INM have put the cat among the pigeons with its publication this week and its intervention will surely focus the minds of the Foras na Gaeilge executives and board members.  As it stands the Foras is not equipped to go into the newspaper business, an industry which is facing increasing challenges.  My own proposal to Foras na Gaeilge is to take a new approach – the old, traditional ways having been tried unsuccessfully.    While the advent of Seachtain has to be welcomed, the focus should be on growing the readership of Irish among Irish speakers.  A survey carried out in the Donegal Gaeltacht several years ago by Raidio na Gaeltachta found that the most popular newspapers in Gaeltacht shops were British imports and the Irish language newspaper sales were far behind these.   As galling it was for me and my ilk working to the pin of our collar trying to produce as good an Irish language newspaper as we could on our always meagre resources, this was a fact of life then and it’s ever more a fact of life now as online media has put the tradition media in the halfpenny place.

It would take a massive investment now to get a newspaper of sufficient quality that it would catch the imagination of Irish speakers and Foras na Gaeilge doesn’t have that kind of money at present.  I’m not sure even if its desirable that the Foras should be involved in funding a newspaper as that title then would be faced with the unenviable conflict of interests – investigate the Foras itself for its many failures and risk losing your funding or be a a Foras propoganda sheet and risk losing readers.

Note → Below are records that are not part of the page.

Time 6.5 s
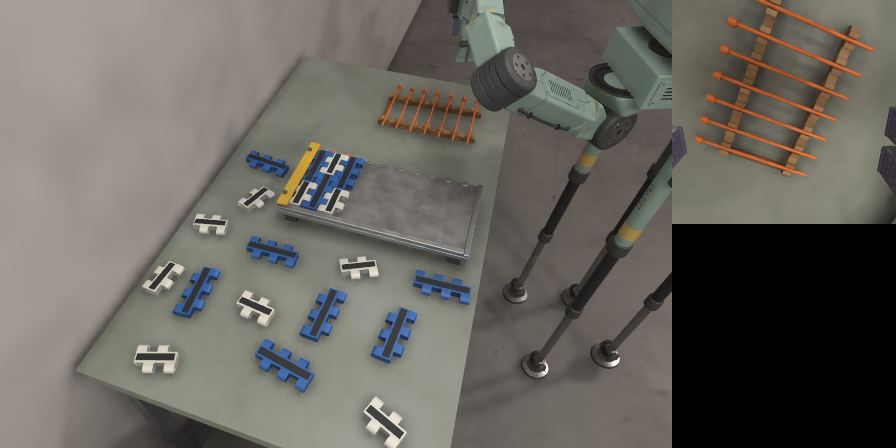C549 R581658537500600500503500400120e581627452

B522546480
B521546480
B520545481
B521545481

My conclusion is to focus the limited resources – the €400,000 saved by the Foras this year by not funding Gaelscéal has apparently been swallowedup by other projects – on supporting regional newspapers in Gaeltacht areas publishing more Irish through subsidising the salaries of trainee journalists, providing a proof reading service and also an accreditation system for Irish language journalists.  In non Gaeltacht areas such as Cork City, local groups could be supported in providing high quality newsletters.    Additional funding should be provided for the likes of nós*, Meon Eile and Nuacht 24, An tUltach, Feasta and Comhar and the possibility of a merger to create a Irish language online hub should be considered proactively.

As for an online news service, RTÉ carried out a consultation last year on its Irish language provision and an online news service has been mooted as an outcome of negotiations regarding a merger between Nuacht TG4 and Nuacht Raidió na Gaeltachta.  A report on that consultation plus a plan of action is yet to be forthcoming.  A lack of agreement between the two services has delayed progress on the provision of an online news service but given the bull in a china shop approach by RTÉ Management wrt the journalists in Nuacht TG4/RnaG, that’s understandable enough.   My own proposal is that RTÉ should be obliged, under its public service remit, to use its existing resources to provide a bilingual online news site of high quality.  As it stands its online news service in English is way below what I would expect from a publicly funded broadcaster.   If the BBC can produce a high quality online news service in Scots Gaelic and Welsh, RTÉ should be able to do so as Gaeilge and if that means taking a few O’s off the salaries of their ‘star’ presenters and managers, so be it.

I have been critical of Foras na Gaeilge in the past.  There’s little point in recycling those criticisms here.  The simple fact is that the mistakes of the past need not be repeated.  Expecting a different result by adapting the same approach (with even more limited resources) is a recipe for further disaster.   Let’s not go down that road again.